- The Washington Times - Sunday, July 3, 2011

LIFE, LIBERTY, PURSUIT OF HAPPINESS

American ambassadors celebrated Independence Day from the tranquility of the Bahamas to the front line in the war on terrorism in Afghanistan, where U.S. soldiers are sacrificing their lives for a government that calls them “occupiers.”

In Kabul, Ambassador Karl W. Eikenberry spoke of the friendship between the American and Afghan peoples and noted that the United States is nearing an end to its 10-year war in Afghanistan. President Obama last month ordered the beginning of a drawdown of 33,000 U.S. troops with the ultimate goal of turning security over to the Afghan army after a full withdrawal.

Mr. Eikenberry referred to a “turning point in our campaign to establish security and stability” in Afghanistan.

“As this happens, the Afghans must know that our partnership is enduring,” he said.

Only two weeks ago, the ambassador upbraided Afghan President Hamid Karzai for calling U.S. troops “occupiers.” More than 1,500 U.S. troops have died defending Afghanistan from Taliban militants and their al Qaeda terrorist allies.
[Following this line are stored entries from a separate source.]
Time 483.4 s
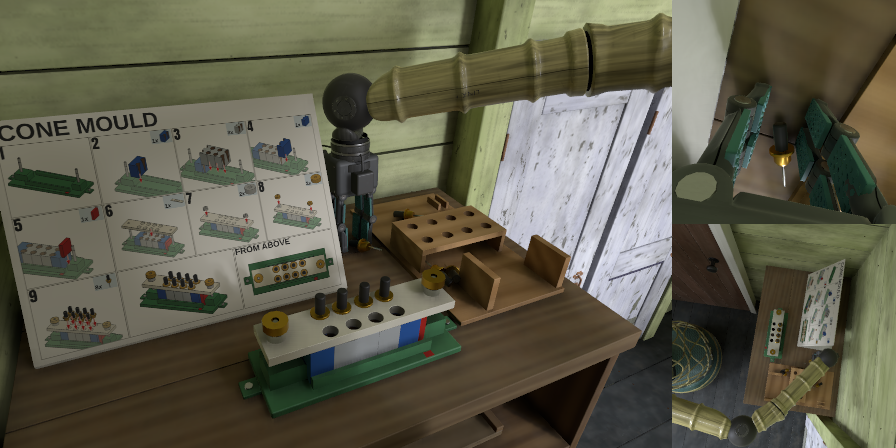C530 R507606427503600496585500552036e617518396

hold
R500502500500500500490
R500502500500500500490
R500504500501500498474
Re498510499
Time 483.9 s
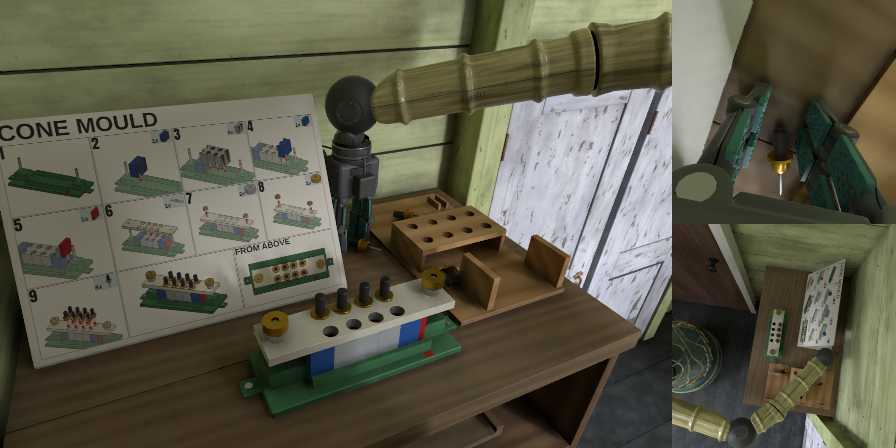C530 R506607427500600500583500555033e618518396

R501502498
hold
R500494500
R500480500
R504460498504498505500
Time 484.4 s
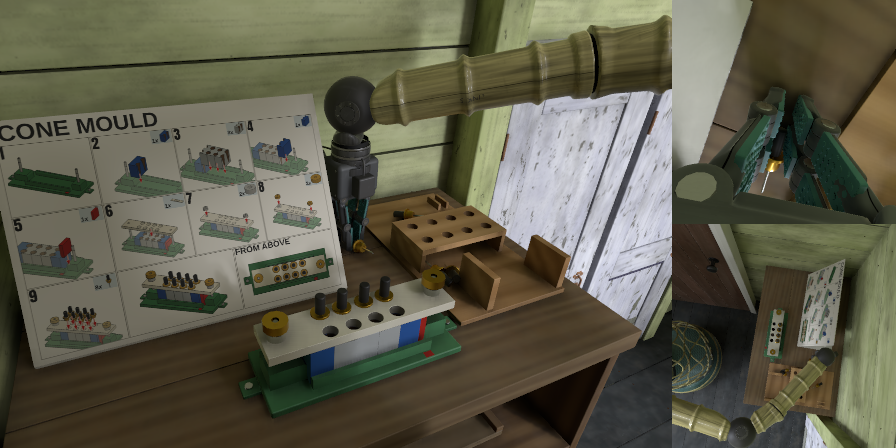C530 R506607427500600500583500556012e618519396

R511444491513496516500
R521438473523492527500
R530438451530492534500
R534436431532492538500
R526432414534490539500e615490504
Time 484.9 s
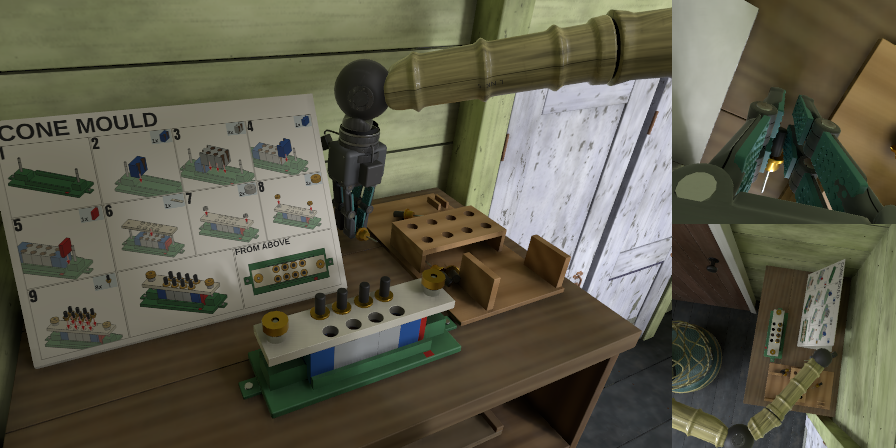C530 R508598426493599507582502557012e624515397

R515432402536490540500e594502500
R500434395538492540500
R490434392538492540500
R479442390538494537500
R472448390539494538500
However, at his early Fourth of July celebration on Saturday, Mr. Eikenberry was conciliatory with his guests in one of his last receptions before ending his tour.

“On this holiday, it is worth remembering that no matter what country we call home, we all strive for the same things as those who signed the American Declaration of Independence in 1776: life, liberty and the pursuit of happiness,” he said.
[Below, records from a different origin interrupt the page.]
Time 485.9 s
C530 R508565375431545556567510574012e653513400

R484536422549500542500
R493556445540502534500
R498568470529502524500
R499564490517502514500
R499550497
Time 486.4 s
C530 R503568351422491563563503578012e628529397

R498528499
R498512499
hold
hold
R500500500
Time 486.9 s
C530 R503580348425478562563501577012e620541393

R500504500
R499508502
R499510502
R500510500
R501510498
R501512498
In Pakistan, Ambassador Cameron Munter also spoke of shared “values and ideas,” even though the Pakistan government has become more critical of the United States since U.S. commandos killed al Qaeda leader Osama bin Laden inside Pakistan in May.

“Even in these difficult times, we are close friends,” Mr. Munter said at an Independence Day celebration Saturday in Karachi.

He asked his guests to remember “the people who died fighting” for “freedom, tolerance and democracy.” He mentioned Benazir Bhutto, a former prime minister killed in 2007 while campaigning; Shahbaz Bhatti, a Christian member of Parliament killed in March; Saleem Shahzad, a reporter found dead in May; and Salmaan Tazeer, governor of Punjab assassinated in January for opposing Islamic blasphemy laws.

In Harare, Zimbabwe, Ambassador Charles A. Ray invited guests to a picnic on Friday to celebrate Independence Day.

Mr. Ray, a frequent critic of autocratic President Robert Mugabe, praised the Zimbabwean people who want “justice, tranquility, liberty and prosperity.”

Ambassador Harry K. Thomas in the Philippines talked about the qualities that make an American.

“We honor those who lived and died by the concept immortalized in our Declaration of Independence 235 years ago,” he said.

“We are a strong nation, but the core our strength lies in our ability to make and build relationships: to make friends, not war; to project the power of our ideas, not the strength of our arms.”

However, the projection of power was on display in the tropical paradise of the Bahamas, where Ambassador Nicole Avant held a cocktail reception aboard the visiting USS Vicksburg guided missile cruiser.

Independence Day is a “holiday where we express pride for our country, rejoice in our freedoms and are humbled by the heroic men and women in uniform to whom we are indebted for all they do to protect our freedom,” she said.

DIPLOMATIC TRAFFIC

Foreign visitors in Washington this week include:

Thursday

• Cayetano Llobet, a prominent political analyst in Bolivia, who addresses the Inter-American Dialogue.

• Gita Wirjawan, chairman of Indonesia’s Investment Coordinating Board. He discusses Indonesia’s economy in a briefing at the Center for Strategic and International Studies.